Net Financial Position by year end is expected to stay positive.

On October 30th, 2019, the Board of Directors of Saras SpA will meet in order to approve the Third Quarter and first nine months of 2019 Group's results. Subsequently a dedicated press release will be issued via SDIR and, at the same time, a slide presentation will become available on the company's website (www.saras.it).
On the same day at 16:00 CET, there will be a conference call for analysts and investors, during which the management will comment the results and answer to relevant questions.
Dial in numbers:
For Italy: +39 02 805 88 11 For UK: + 44 121 281 8003 For USA: +1 718 7058794
Link for the live webcast: https://87399.choruscall.eu/links/saras191030.html Playback and transcript of the webcast will also be available on the company's website. For enquiries, please contact Saras' Investor Relations Department.
This press release has been prepared pursuant to the Regulation implementing Legislative Decree 24th February 1998 number 58, adopted by CONSOB under resolution 14th May 1999 number 11971, as amended and supplemented. It is available to the general public on the Company's website under "Investors/Financial Press Releases", and also on the authorised storage mechanism (). Moreover, the Interim Financial Report as of 30th September 2019 is also available to the public at the Company's registered Office in Sarroch (CA) S.S. 195 Sulcitana Km. 19, at the administrative office in Milan, Via dell'Unione n. 1, on the Company's website under "Investors Financial Reports", and on the authorised storage mechanism.
Saras Investor Relations Phone + 39 02 7737642 [email protected]

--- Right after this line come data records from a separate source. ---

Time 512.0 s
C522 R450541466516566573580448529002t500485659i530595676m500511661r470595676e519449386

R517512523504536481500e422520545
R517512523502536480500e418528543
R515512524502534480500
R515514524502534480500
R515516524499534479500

Media contacts Francesca Pezzoli Phone + 39 02 7737642 [email protected]
Comin & Partners Lelio Alfonso Phone +39 334 6054090 [email protected]
Giuseppe Stamegna Phone +39 392 0240063 giuseppe.stamegna @cominandpartners.com
The Saras Group, founded by Angelo Moratti in 1962, has about 1,950 employees and total revenues of about 10.4 billion Euros as of 31st December 2018. Today, the Group is a leading European crude oil refiner and it is active also in the energy sector. It sells and distributes petroleum products in the domestic and international markets, directly and through its subsidiaries. The Group also operates in the production and sale of electricity, through its subsidiaries Sarlux Srl (IGCC plant) and Sardeolica Srl (Wind plant). Moreover, the Group provides industrial services to the oil, energy and environment sectors through its subsidiary Sartec Srl.